This struck me as wrong, preventable and urgent and when, during the commemorations last year, I read that many of those on the streets are former veterans, I felt we had to do something. I spoke to Boris Johnson about his work in the area, and he said there were a few people he’d like me to meet.
“If nothing else, you’ll meet some vulnerable people tonight. They may not seem so, but they are.” The words of Howard Sinclair, CEO of St Mungo’s Broadway — the London charity for homeless people — proved prescient.
When the Mayor of London and I began our visits to the outreach programmes being run by Sinclair’s charity, we expected to meet people in need. But little can prepare you for the extremity of conditions faced by those living on London pavements in 2015.
I was doing this visit, and spending a night sleeping rough, because I wanted to understand the plight of those homeless people this newspaper has set out to help. What I saw and experienced was shocking in its injustice, sobering in making clear how far we still have to go and often difficult to watch.

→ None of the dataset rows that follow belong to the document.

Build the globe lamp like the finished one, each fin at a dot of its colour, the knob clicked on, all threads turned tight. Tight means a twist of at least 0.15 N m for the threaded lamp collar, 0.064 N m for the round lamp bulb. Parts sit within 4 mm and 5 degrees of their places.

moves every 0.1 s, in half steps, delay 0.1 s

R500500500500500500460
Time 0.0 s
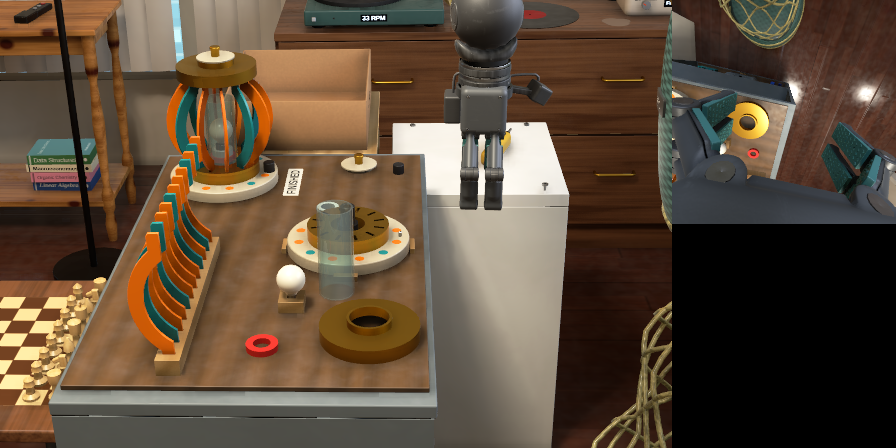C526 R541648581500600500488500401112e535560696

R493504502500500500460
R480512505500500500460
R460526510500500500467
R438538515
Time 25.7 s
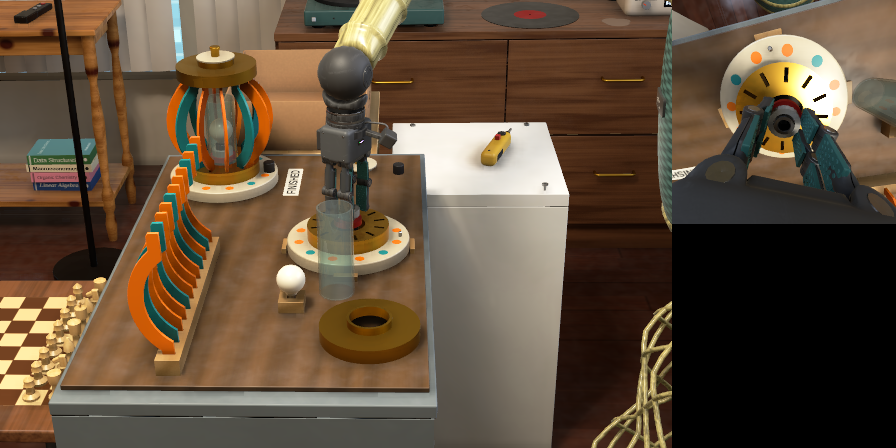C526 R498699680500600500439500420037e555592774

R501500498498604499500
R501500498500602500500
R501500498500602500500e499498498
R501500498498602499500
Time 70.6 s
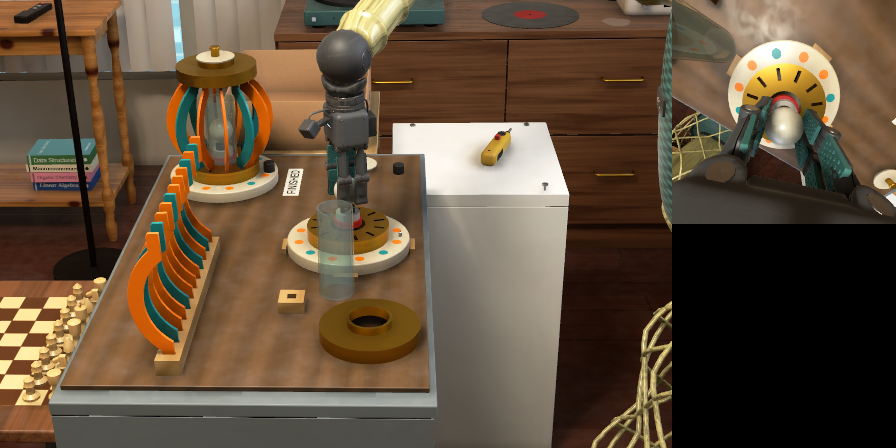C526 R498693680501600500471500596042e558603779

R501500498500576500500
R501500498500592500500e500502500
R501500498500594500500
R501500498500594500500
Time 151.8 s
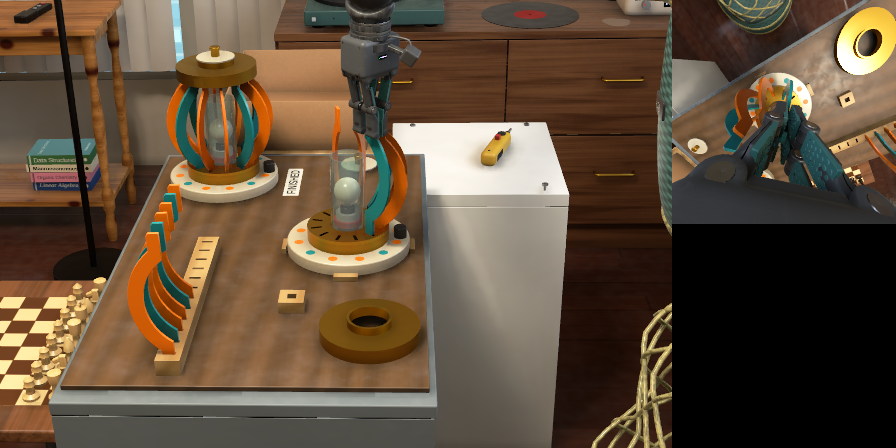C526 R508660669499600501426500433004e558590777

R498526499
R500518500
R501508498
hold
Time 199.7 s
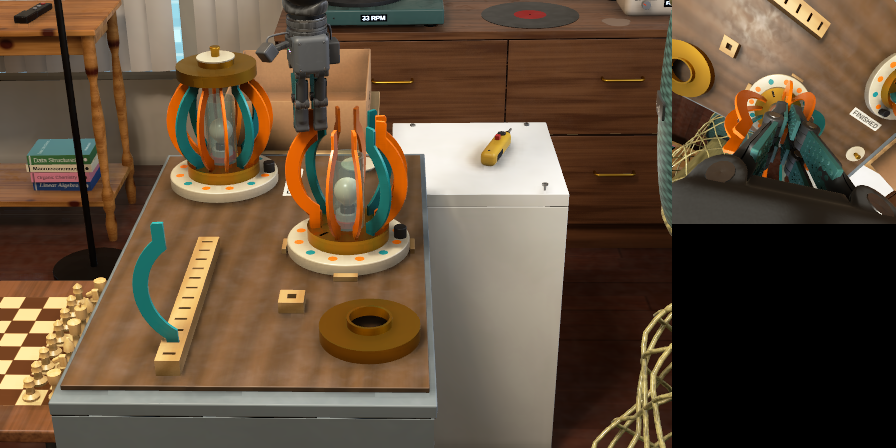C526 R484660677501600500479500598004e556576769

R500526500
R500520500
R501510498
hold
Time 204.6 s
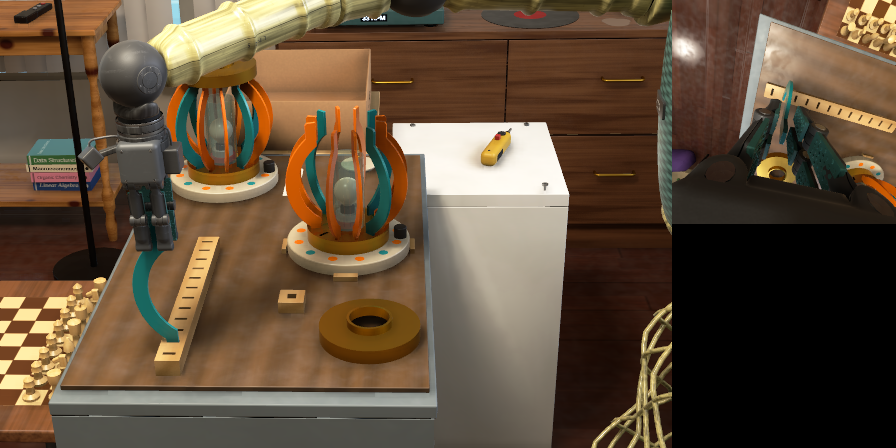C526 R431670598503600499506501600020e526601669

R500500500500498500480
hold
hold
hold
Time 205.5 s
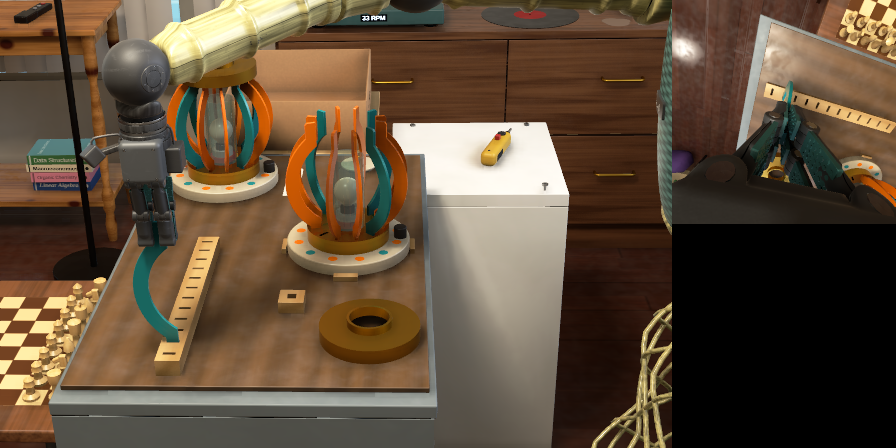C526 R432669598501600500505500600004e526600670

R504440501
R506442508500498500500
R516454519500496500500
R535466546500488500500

At the Lewisham hub for No Second Night Out, a three-year-old London project to get people off the streets fast, we saw the effects of homelessness at their most acute. Some have been helped off the streets within hours; some after days, months or even years.
They are offered a well-lit communal room, hot food and beverages, but no bed. It is intentionally uncomfortable, says Sinclair: “We don’t want to get people stuck in the system, we want to reconnect them with their families and local authorities, and create an environment where they can move on.”
Even so, many find it hard to escape the cycle of rough living. In the communal room Boris and I visit, there are 20 men, from their teens to their seventies. One pours endless prose into a large notepad, while others — disconcertingly — watch YouTube videos of scantily clad women loading and firing semi-automatic weapons. The most heartbreaking moment comes when the young man writing endlessly reaches into his satchel to pull out a bottle of Tipp-Ex.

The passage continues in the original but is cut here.